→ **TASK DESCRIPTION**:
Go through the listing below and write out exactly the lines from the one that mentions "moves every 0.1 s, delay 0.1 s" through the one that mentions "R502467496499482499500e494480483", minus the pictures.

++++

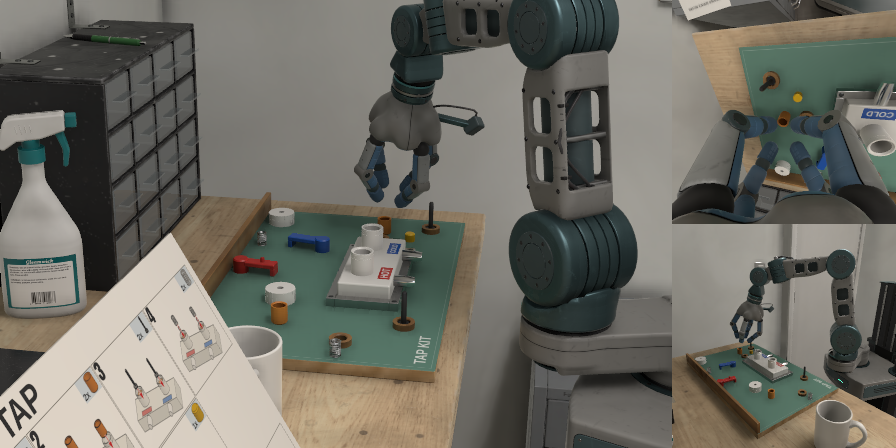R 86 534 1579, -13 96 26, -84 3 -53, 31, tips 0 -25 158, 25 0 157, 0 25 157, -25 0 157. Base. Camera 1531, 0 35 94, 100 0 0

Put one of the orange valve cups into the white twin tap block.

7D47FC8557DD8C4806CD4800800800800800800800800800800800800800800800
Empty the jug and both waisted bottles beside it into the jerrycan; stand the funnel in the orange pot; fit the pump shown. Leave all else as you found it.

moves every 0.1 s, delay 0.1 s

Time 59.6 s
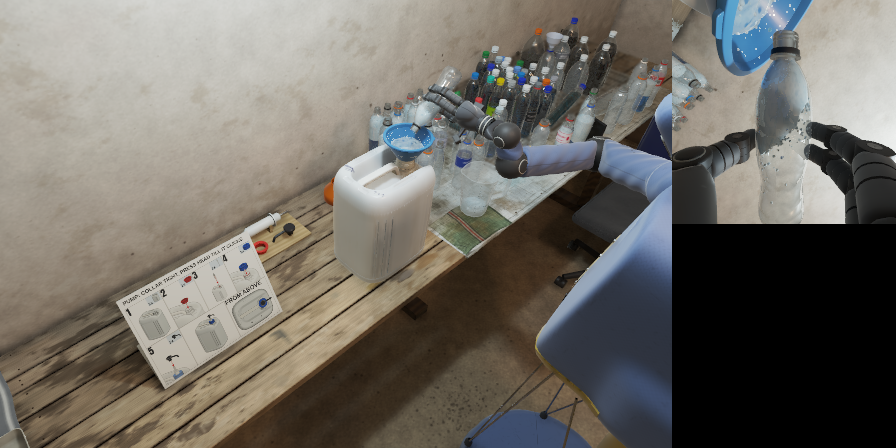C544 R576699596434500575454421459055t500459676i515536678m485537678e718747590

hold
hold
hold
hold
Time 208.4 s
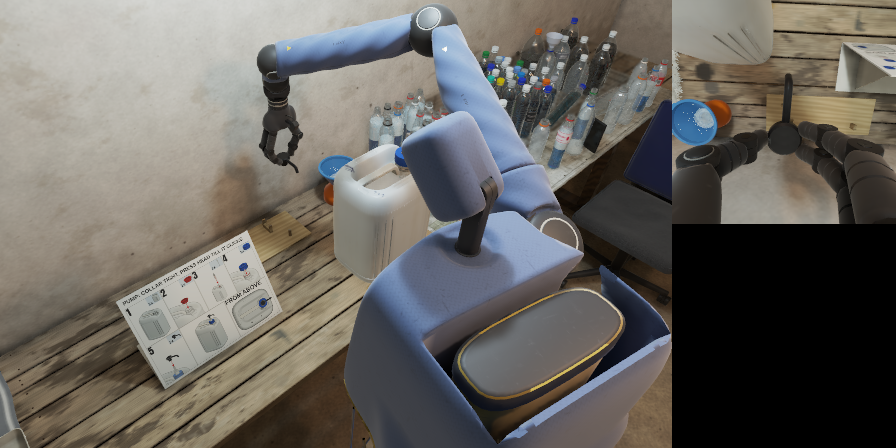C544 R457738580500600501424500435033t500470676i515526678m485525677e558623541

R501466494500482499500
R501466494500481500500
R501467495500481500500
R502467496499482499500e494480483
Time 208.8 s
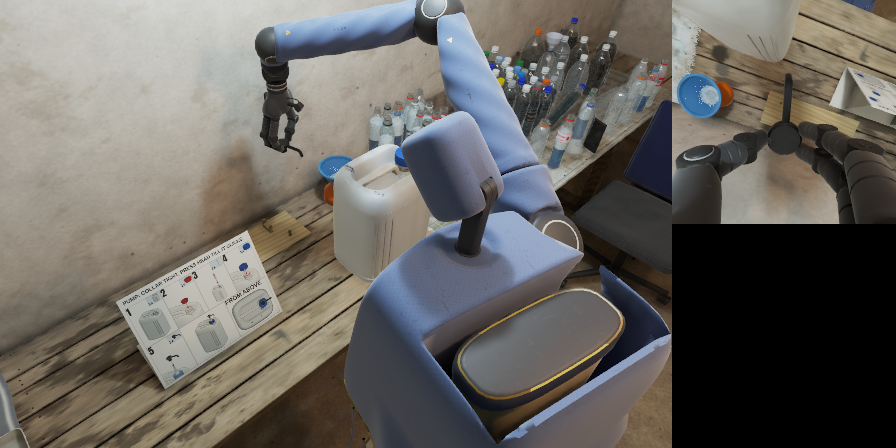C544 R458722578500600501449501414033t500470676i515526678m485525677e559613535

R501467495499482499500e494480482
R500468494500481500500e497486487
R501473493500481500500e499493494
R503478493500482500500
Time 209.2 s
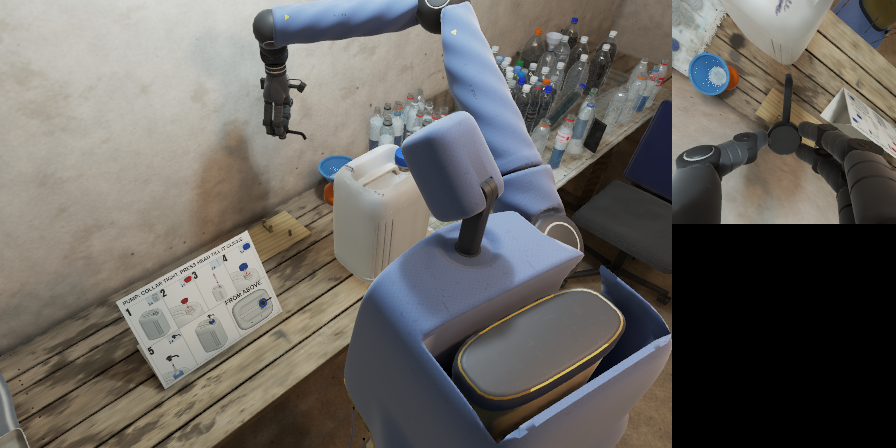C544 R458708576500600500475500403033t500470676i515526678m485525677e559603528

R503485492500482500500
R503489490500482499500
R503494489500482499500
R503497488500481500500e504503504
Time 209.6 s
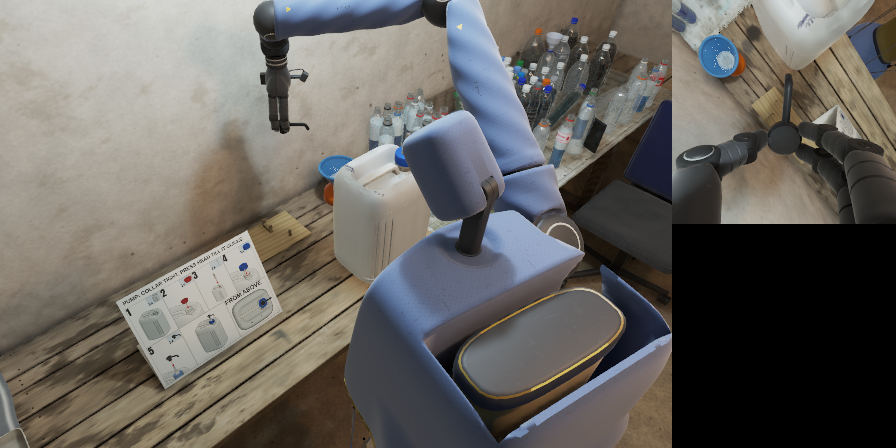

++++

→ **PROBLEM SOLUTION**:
moves every 0.1 s, delay 0.1 s

Time 59.6 s
C544 R576699596434500575454421459055t500459676i515536678m485537678e718747590

hold
hold
hold
hold
Time 208.4 s
C544 R457738580500600501424500435033t500470676i515526678m485525677e558623541

R501466494500482499500
R501466494500481500500
R501467495500481500500
R502467496499482499500e494480483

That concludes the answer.